Se penso all’Europa, non vedo l’alba della restaurazione non conservatrice auspicata da Pomicino. Vedo piuttosto una lenta ma inarrestabile disgregazione dell’edificio comunitario, che si consuma nell’esplosione di egoismi nazionali e ossessioni securitarie. Se penso all’Italia, poi, mi riesce difficile considerare il 60 per cento di No al referendum costituzionale come il colpo di maglio all’era dei partiti personali. Perché almeno la metà di quei diciannove milioni di voti che hanno respinto la riforma di Matteo Renzi appartiene a un movimento che vuole distruggere la democrazia delegata e i partiti (senza aggettivi). Appartiene a un movimento, inoltre, in cui si celebra l’apoteosi dell’uomo solo al comando.

Non so, infine, quanto Sergio Mattarella possa essere lusingato dal suo accostamento a Talleyrand. Figura certamente centrale nella vicenda europea del primo Ottocento, ma non proprio un simbolo di trasparenza e correttezza. Del resto, proprio allo “stregone della diplomazia” si deve una delle definizioni più brillanti e argute del tradimento: “La trahison n’est qu’une question de temps”. “Quando non cospira, Talleyrand intrallazza”, diceva François-René de Chateaubriand.

In effetti, il camaleontico principe di Benevento era passato indenne – e sempre in posizioni di prestigio – dall’Antico Regime alla Rivoluzione, dal Direttorio al Consolato, da Napoleone alla Restaurazione di Luigi XVIII, e poi alla monarchia di Luglio. Un artista del doppiogiochismo, che raggiunge il suo apice nel “tradimento di Erfurt”. In un incontro che si svolge nella città della Turingia (settembre-ottobre 1808), concordato per consolidare la pace di Tilsit dell’anno precedente, Napoleone sollecita l’aiuto di Alessandro I per arginare l’offensiva austro-prussiana contro le sue truppe. Volendo dar credito alle sue memorie, in un colloquio segreto Talleyrand sconsiglia lo zar di accettare: “Sire, che siete venuto a fare qui? Tocca a voi salvare l’Europa, e non ci riuscirete che tenendo testa a Napoleone. Il popolo francese è civilizzato e il suo sovrano non lo è; il sovrano di Russia è civilizzato e il suo popolo non lo è; il sovrano di Russia deve quindi allearsi con il popolo francese”.

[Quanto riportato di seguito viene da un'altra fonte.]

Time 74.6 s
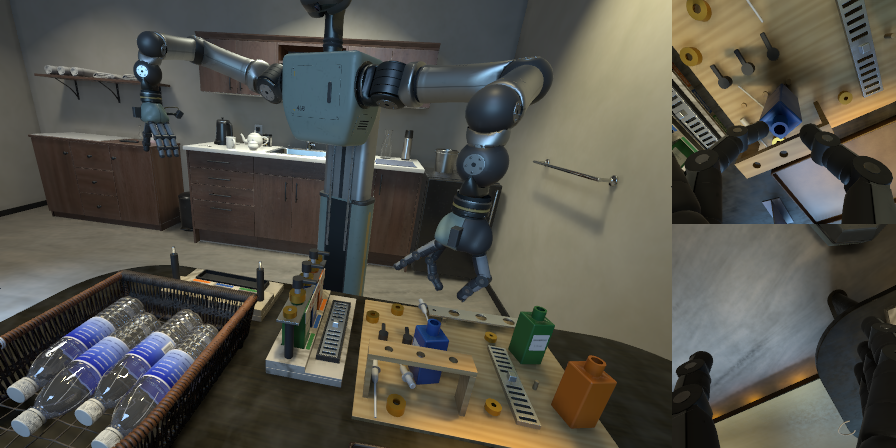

Ecco, proprio per il rispetto che ho della storia personale dell’inquilino del Colle, un Mattarella che pugnala alla schiena Renzi e si allea sottobanco con gli ex democristiani per restaurare la Prima Repubblica (proporzionale, coalizioni a geometria variabile, spesa pubblica a gogò) faccio ancora fatica a immaginarlo.